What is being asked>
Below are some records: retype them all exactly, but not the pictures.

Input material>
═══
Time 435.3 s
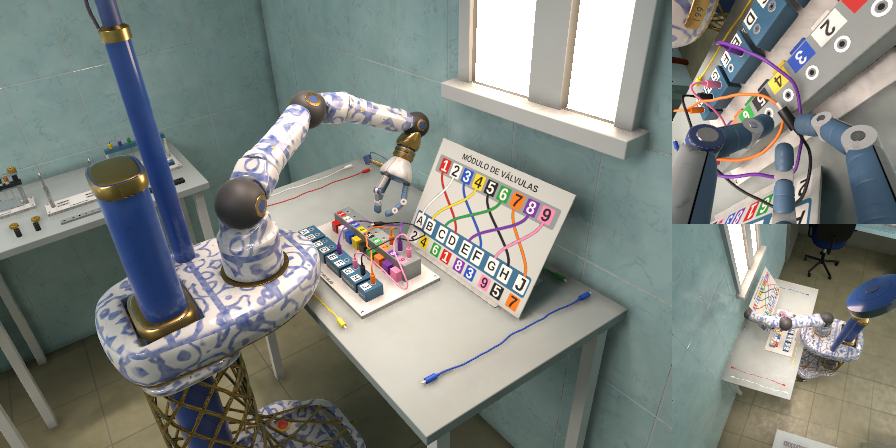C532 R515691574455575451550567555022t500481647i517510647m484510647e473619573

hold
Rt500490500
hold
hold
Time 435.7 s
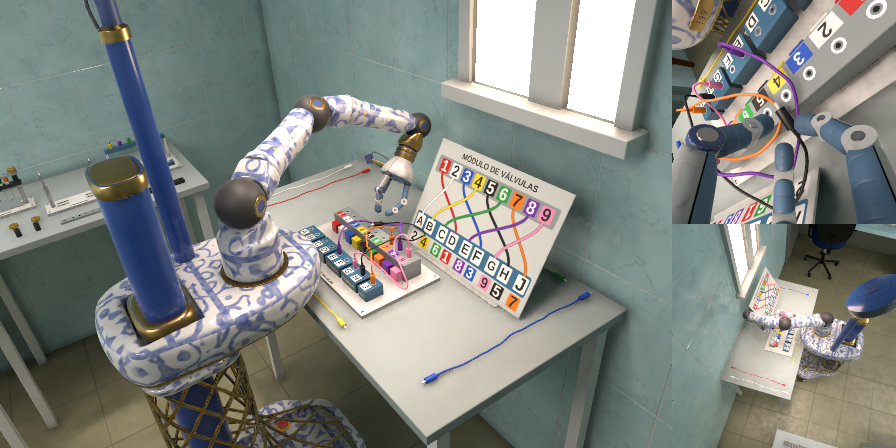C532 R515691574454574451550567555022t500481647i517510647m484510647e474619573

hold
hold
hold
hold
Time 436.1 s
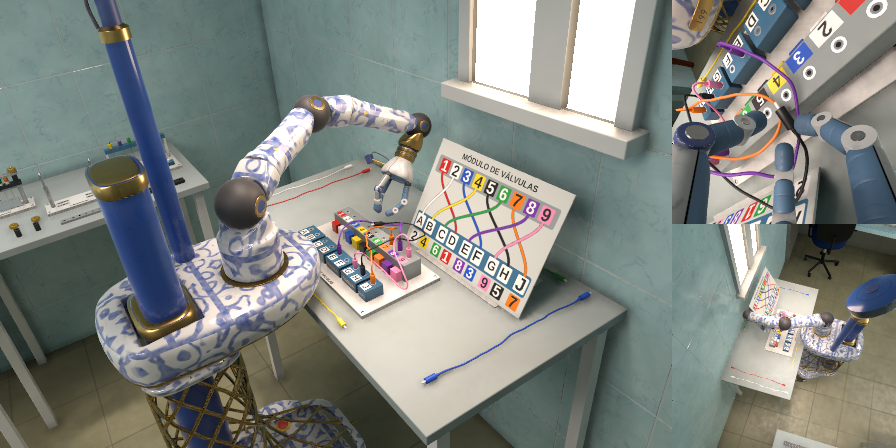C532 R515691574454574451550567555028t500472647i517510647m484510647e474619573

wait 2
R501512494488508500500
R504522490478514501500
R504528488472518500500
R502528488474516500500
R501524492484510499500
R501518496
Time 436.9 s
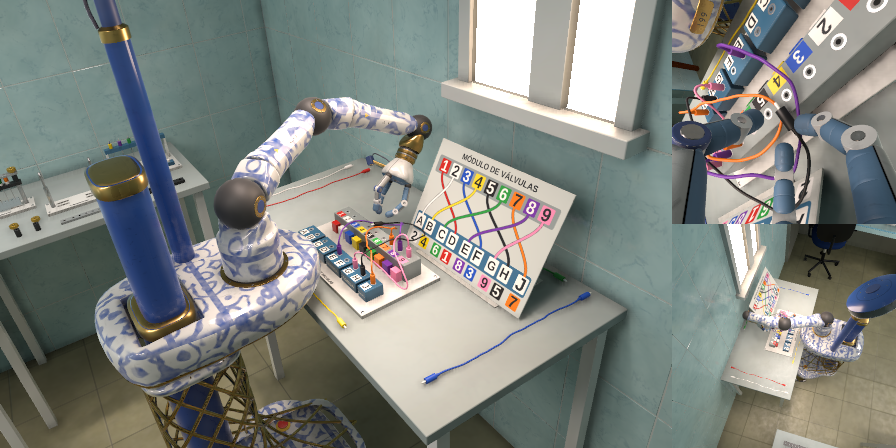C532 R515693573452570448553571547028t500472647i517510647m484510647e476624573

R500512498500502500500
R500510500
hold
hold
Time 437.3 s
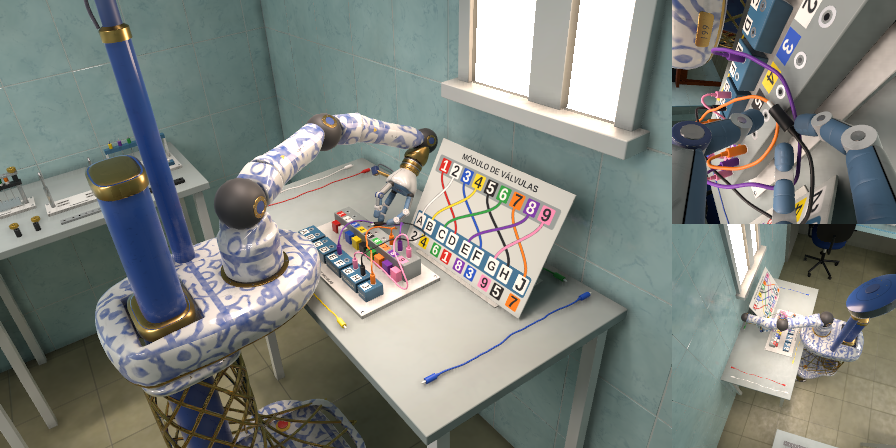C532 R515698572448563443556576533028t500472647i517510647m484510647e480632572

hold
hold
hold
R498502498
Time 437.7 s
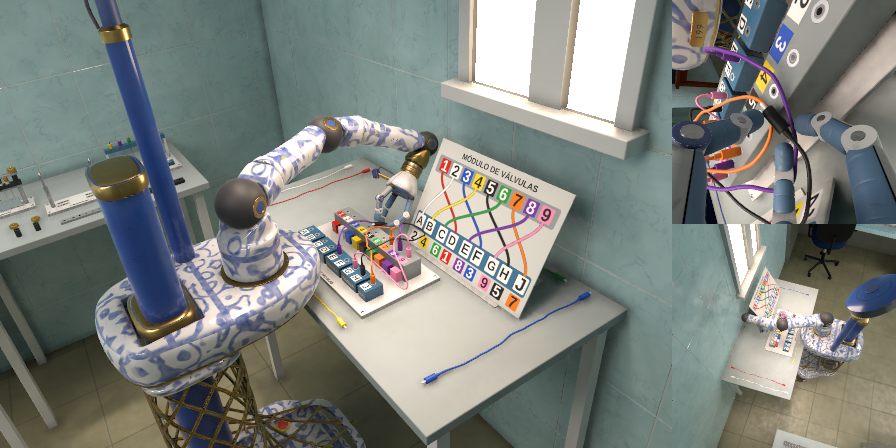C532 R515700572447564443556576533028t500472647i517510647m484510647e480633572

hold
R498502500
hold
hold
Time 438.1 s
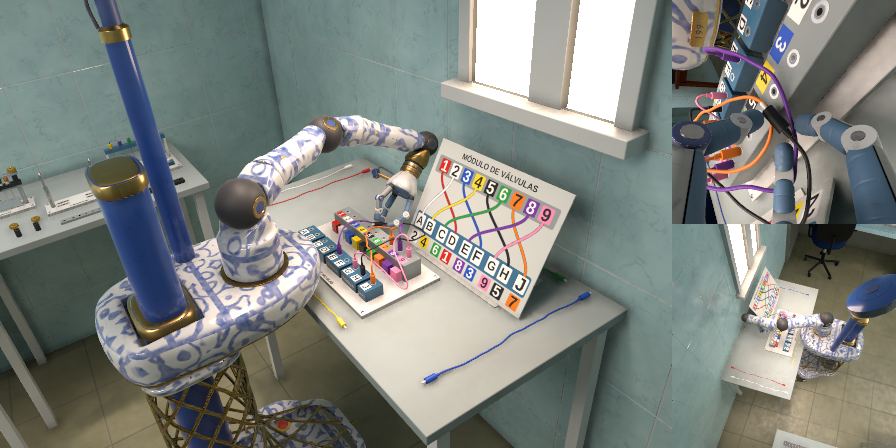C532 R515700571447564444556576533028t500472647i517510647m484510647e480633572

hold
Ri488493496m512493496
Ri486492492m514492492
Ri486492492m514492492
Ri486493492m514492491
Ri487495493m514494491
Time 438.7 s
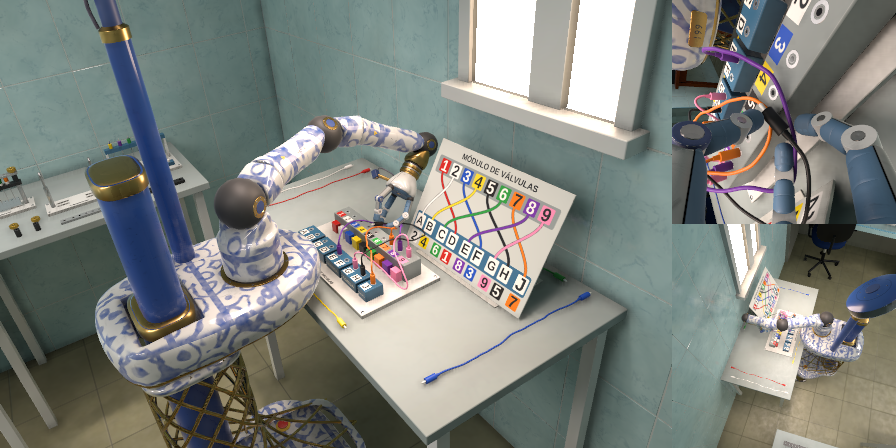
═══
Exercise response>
Time 435.3 s
C532 R515691574455575451550567555022t500481647i517510647m484510647e473619573

hold
Rt500490500
hold
hold
Time 435.7 s
C532 R515691574454574451550567555022t500481647i517510647m484510647e474619573

hold
hold
hold
hold
Time 436.1 s
C532 R515691574454574451550567555028t500472647i517510647m484510647e474619573

wait 2
R501512494488508500500
R504522490478514501500
R504528488472518500500
R502528488474516500500
R501524492484510499500
R501518496
Time 436.9 s
C532 R515693573452570448553571547028t500472647i517510647m484510647e476624573

R500512498500502500500
R500510500
hold
hold
Time 437.3 s
C532 R515698572448563443556576533028t500472647i517510647m484510647e480632572

hold
hold
hold
R498502498
Time 437.7 s
C532 R515700572447564443556576533028t500472647i517510647m484510647e480633572

hold
R498502500
hold
hold
Time 438.1 s
C532 R515700571447564444556576533028t500472647i517510647m484510647e480633572

hold
Ri488493496m512493496
Ri486492492m514492492
Ri486492492m514492492
Ri486493492m514492491
Ri487495493m514494491
Time 438.7 s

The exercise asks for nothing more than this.